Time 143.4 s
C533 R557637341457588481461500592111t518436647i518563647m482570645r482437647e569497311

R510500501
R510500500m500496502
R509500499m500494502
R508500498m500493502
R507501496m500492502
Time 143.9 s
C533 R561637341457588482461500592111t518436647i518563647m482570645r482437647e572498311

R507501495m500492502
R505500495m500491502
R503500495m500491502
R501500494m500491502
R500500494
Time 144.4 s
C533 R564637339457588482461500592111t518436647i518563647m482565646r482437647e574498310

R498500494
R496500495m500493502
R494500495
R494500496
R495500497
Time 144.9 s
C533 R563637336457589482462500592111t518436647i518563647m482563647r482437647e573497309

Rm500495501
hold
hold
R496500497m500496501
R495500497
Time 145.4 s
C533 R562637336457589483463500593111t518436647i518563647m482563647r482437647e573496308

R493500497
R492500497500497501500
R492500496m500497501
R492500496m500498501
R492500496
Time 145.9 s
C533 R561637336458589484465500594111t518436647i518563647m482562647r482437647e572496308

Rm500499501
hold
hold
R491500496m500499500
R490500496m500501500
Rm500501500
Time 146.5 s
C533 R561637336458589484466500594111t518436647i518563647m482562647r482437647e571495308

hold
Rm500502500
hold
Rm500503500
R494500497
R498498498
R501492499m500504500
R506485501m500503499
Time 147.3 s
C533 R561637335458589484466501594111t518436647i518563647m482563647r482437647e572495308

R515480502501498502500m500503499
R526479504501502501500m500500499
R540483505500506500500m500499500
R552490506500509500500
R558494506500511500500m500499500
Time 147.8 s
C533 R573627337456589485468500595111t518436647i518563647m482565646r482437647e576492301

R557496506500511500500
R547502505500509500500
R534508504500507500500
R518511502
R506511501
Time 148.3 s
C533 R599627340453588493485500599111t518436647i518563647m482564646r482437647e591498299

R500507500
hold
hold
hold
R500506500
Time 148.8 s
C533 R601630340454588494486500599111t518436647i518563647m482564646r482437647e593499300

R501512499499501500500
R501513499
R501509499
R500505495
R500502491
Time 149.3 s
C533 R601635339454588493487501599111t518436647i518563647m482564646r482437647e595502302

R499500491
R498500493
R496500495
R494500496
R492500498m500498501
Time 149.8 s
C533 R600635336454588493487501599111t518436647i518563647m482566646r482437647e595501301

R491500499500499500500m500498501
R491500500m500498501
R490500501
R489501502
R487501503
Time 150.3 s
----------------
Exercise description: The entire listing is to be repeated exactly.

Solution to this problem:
Time 143.4 s
C533 R557637341457588481461500592111t518436647i518563647m482570645r482437647e569497311

R510500501
R510500500m500496502
R509500499m500494502
R508500498m500493502
R507501496m500492502
Time 143.9 s
C533 R561637341457588482461500592111t518436647i518563647m482570645r482437647e572498311

R507501495m500492502
R505500495m500491502
R503500495m500491502
R501500494m500491502
R500500494
Time 144.4 s
C533 R564637339457588482461500592111t518436647i518563647m482565646r482437647e574498310

R498500494
R496500495m500493502
R494500495
R494500496
R495500497
Time 144.9 s
C533 R563637336457589482462500592111t518436647i518563647m482563647r482437647e573497309

Rm500495501
hold
hold
R496500497m500496501
R495500497
Time 145.4 s
C533 R562637336457589483463500593111t518436647i518563647m482563647r482437647e573496308

R493500497
R492500497500497501500
R492500496m500497501
R492500496m500498501
R492500496
Time 145.9 s
C533 R561637336458589484465500594111t518436647i518563647m482562647r482437647e572496308

Rm500499501
hold
hold
R491500496m500499500
R490500496m500501500
Rm500501500
Time 146.5 s
C533 R561637336458589484466500594111t518436647i518563647m482562647r482437647e571495308

hold
Rm500502500
hold
Rm500503500
R494500497
R498498498
R501492499m500504500
R506485501m500503499
Time 147.3 s
C533 R561637335458589484466501594111t518436647i518563647m482563647r482437647e572495308

R515480502501498502500m500503499
R526479504501502501500m500500499
R540483505500506500500m500499500
R552490506500509500500
R558494506500511500500m500499500
Time 147.8 s
C533 R573627337456589485468500595111t518436647i518563647m482565646r482437647e576492301

R557496506500511500500
R547502505500509500500
R534508504500507500500
R518511502
R506511501
Time 148.3 s
C533 R599627340453588493485500599111t518436647i518563647m482564646r482437647e591498299

R500507500
hold
hold
hold
R500506500
Time 148.8 s
C533 R601630340454588494486500599111t518436647i518563647m482564646r482437647e593499300

R501512499499501500500
R501513499
R501509499
R500505495
R500502491
Time 149.3 s
C533 R601635339454588493487501599111t518436647i518563647m482564646r482437647e595502302

R499500491
R498500493
R496500495
R494500496
R492500498m500498501
Time 149.8 s
C533 R600635336454588493487501599111t518436647i518563647m482566646r482437647e595501301

R491500499500499500500m500498501
R491500500m500498501
R490500501
R489501502
R487501503
Time 150.3 s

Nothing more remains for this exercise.